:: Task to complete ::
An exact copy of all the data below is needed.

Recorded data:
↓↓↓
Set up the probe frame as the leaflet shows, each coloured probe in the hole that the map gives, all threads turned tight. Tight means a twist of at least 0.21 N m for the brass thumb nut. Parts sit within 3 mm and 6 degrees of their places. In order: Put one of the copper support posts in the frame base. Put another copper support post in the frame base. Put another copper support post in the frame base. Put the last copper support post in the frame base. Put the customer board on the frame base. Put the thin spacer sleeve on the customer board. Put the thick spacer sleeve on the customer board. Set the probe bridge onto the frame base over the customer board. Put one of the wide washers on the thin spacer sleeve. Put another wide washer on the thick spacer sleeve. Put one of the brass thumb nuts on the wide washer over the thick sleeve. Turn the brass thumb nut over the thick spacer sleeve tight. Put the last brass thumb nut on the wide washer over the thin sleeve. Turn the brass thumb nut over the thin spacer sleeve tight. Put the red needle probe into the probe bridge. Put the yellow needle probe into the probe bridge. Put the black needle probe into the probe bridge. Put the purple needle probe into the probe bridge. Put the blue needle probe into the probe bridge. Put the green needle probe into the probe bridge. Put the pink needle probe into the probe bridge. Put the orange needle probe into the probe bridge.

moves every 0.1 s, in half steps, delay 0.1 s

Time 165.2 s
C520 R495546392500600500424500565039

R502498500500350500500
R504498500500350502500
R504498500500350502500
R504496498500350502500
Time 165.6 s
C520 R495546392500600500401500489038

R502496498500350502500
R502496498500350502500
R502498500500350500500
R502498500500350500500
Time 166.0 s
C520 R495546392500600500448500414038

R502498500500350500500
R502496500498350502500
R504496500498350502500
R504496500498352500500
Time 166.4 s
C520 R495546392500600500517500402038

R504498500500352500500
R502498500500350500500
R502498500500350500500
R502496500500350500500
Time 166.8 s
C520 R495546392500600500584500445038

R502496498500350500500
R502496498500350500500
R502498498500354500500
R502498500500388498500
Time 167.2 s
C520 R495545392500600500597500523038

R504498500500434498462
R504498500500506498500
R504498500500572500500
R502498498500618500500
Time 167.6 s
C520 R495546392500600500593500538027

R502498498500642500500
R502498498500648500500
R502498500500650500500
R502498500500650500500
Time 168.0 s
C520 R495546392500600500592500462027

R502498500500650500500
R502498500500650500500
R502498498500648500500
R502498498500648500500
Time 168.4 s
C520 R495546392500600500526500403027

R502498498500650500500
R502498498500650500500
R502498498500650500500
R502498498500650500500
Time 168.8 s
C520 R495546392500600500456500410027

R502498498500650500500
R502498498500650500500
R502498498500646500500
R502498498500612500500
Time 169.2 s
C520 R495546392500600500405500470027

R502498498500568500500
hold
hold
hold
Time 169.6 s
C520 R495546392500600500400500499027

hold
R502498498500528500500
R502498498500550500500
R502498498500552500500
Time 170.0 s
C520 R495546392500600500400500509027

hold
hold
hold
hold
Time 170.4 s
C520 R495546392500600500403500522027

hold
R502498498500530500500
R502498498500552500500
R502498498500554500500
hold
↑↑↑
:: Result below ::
Set up the probe frame as the leaflet shows, each coloured probe in the hole that the map gives, all threads turned tight. Tight means a twist of at least 0.21 N m for the brass thumb nut. Parts sit within 3 mm and 6 degrees of their places. In order: Put one of the copper support posts in the frame base. Put another copper support post in the frame base. Put another copper support post in the frame base. Put the last copper support post in the frame base. Put the customer board on the frame base. Put the thin spacer sleeve on the customer board. Put the thick spacer sleeve on the customer board. Set the probe bridge onto the frame base over the customer board. Put one of the wide washers on the thin spacer sleeve. Put another wide washer on the thick spacer sleeve. Put one of the brass thumb nuts on the wide washer over the thick sleeve. Turn the brass thumb nut over the thick spacer sleeve tight. Put the last brass thumb nut on the wide washer over the thin sleeve. Turn the brass thumb nut over the thin spacer sleeve tight. Put the red needle probe into the probe bridge. Put the yellow needle probe into the probe bridge. Put the black needle probe into the probe bridge. Put the purple needle probe into the probe bridge. Put the blue needle probe into the probe bridge. Put the green needle probe into the probe bridge. Put the pink needle probe into the probe bridge. Put the orange needle probe into the probe bridge.

moves every 0.1 s, in half steps, delay 0.1 s

Time 165.2 s
C520 R495546392500600500424500565039

R502498500500350500500
R504498500500350502500
R504498500500350502500
R504496498500350502500
Time 165.6 s
C520 R495546392500600500401500489038

R502496498500350502500
R502496498500350502500
R502498500500350500500
R502498500500350500500
Time 166.0 s
C520 R495546392500600500448500414038

R502498500500350500500
R502496500498350502500
R504496500498350502500
R504496500498352500500
Time 166.4 s
C520 R495546392500600500517500402038

R504498500500352500500
R502498500500350500500
R502498500500350500500
R502496500500350500500
Time 166.8 s
C520 R495546392500600500584500445038

R502496498500350500500
R502496498500350500500
R502498498500354500500
R502498500500388498500
Time 167.2 s
C520 R495545392500600500597500523038

R504498500500434498462
R504498500500506498500
R504498500500572500500
R502498498500618500500
Time 167.6 s
C520 R495546392500600500593500538027

R502498498500642500500
R502498498500648500500
R502498500500650500500
R502498500500650500500
Time 168.0 s
C520 R495546392500600500592500462027

R502498500500650500500
R502498500500650500500
R502498498500648500500
R502498498500648500500
Time 168.4 s
C520 R495546392500600500526500403027

R502498498500650500500
R502498498500650500500
R502498498500650500500
R502498498500650500500
Time 168.8 s
C520 R495546392500600500456500410027

R502498498500650500500
R502498498500650500500
R502498498500646500500
R502498498500612500500
Time 169.2 s
C520 R495546392500600500405500470027

R502498498500568500500
hold
hold
hold
Time 169.6 s
C520 R495546392500600500400500499027

hold
R502498498500528500500
R502498498500550500500
R502498498500552500500
Time 170.0 s
C520 R495546392500600500400500509027

hold
hold
hold
hold
Time 170.4 s
C520 R495546392500600500403500522027

hold
R502498498500530500500
R502498498500552500500
R502498498500554500500
hold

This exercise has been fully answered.